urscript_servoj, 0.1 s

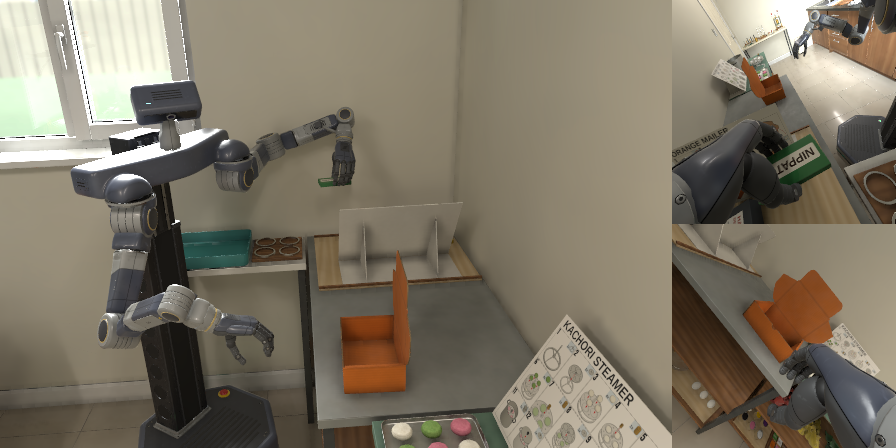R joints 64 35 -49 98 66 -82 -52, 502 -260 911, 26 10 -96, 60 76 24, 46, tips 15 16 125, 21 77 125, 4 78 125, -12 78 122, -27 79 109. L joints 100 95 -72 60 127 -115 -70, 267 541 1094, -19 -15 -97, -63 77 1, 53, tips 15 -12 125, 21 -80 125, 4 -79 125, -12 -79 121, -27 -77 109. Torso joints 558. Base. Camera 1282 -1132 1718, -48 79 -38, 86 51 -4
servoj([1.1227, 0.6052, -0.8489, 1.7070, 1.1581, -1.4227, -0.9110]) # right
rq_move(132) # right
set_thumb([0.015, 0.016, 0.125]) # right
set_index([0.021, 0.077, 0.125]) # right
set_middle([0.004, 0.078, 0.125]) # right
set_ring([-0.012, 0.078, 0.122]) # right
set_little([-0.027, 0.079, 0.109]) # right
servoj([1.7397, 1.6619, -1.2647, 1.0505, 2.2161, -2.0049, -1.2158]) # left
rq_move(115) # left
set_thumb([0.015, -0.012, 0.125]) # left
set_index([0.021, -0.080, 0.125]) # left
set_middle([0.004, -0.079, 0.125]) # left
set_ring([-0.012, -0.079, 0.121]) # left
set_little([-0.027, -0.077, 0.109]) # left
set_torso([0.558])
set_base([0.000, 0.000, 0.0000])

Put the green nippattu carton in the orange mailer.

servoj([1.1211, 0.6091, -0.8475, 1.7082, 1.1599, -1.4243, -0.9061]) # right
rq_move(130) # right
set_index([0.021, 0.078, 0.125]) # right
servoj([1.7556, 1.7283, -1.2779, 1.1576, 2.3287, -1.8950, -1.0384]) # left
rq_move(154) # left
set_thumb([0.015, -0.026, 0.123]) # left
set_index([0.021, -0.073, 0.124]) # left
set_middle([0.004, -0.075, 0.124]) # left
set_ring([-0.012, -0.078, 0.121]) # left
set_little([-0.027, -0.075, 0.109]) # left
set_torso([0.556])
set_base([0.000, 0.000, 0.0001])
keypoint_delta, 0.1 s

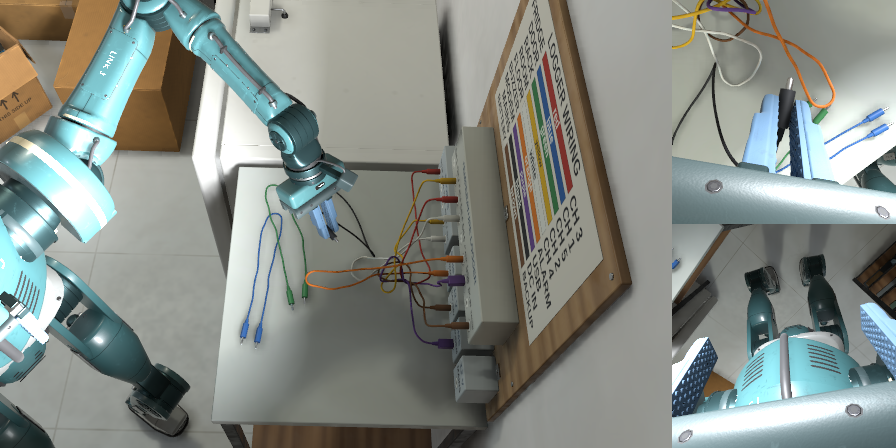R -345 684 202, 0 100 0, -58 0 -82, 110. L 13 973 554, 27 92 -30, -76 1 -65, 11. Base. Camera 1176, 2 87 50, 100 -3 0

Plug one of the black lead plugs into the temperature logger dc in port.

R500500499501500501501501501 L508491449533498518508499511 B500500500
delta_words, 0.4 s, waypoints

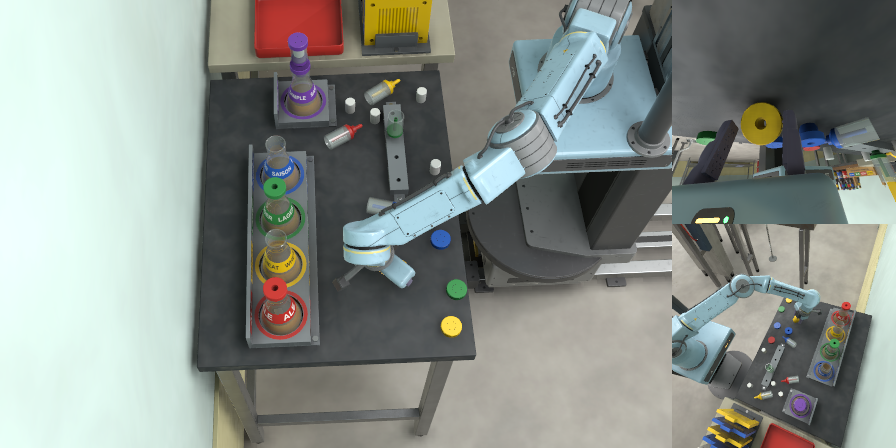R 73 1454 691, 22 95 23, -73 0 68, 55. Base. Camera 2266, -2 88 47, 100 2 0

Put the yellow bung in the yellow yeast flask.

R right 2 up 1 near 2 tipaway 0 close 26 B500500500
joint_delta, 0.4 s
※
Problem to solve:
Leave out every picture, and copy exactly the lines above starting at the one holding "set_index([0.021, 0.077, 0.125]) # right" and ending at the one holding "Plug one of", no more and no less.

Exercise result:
set_index([0.021, 0.077, 0.125]) # right
set_middle([0.004, 0.078, 0.125]) # right
set_ring([-0.012, 0.078, 0.122]) # right
set_little([-0.027, 0.079, 0.109]) # right
servoj([1.7397, 1.6619, -1.2647, 1.0505, 2.2161, -2.0049, -1.2158]) # left
rq_move(115) # left
set_thumb([0.015, -0.012, 0.125]) # left
set_index([0.021, -0.080, 0.125]) # left
set_middle([0.004, -0.079, 0.125]) # left
set_ring([-0.012, -0.079, 0.121]) # left
set_little([-0.027, -0.077, 0.109]) # left
set_torso([0.558])
set_base([0.000, 0.000, 0.0000])

Put the green nippattu carton in the orange mailer.

servoj([1.1211, 0.6091, -0.8475, 1.7082, 1.1599, -1.4243, -0.9061]) # right
rq_move(130) # right
set_index([0.021, 0.078, 0.125]) # right
servoj([1.7556, 1.7283, -1.2779, 1.1576, 2.3287, -1.8950, -1.0384]) # left
rq_move(154) # left
set_thumb([0.015, -0.026, 0.123]) # left
set_index([0.021, -0.073, 0.124]) # left
set_middle([0.004, -0.075, 0.124]) # left
set_ring([-0.012, -0.078, 0.121]) # left
set_little([-0.027, -0.075, 0.109]) # left
set_torso([0.556])
set_base([0.000, 0.000, 0.0001])
keypoint_delta, 0.1 s

R -345 684 202, 0 100 0, -58 0 -82, 110. L 13 973 554, 27 92 -30, -76 1 -65, 11. Base. Camera 1176, 2 87 50, 100 -3 0

Plug one of the black lead plugs into the temperature logger dc in port.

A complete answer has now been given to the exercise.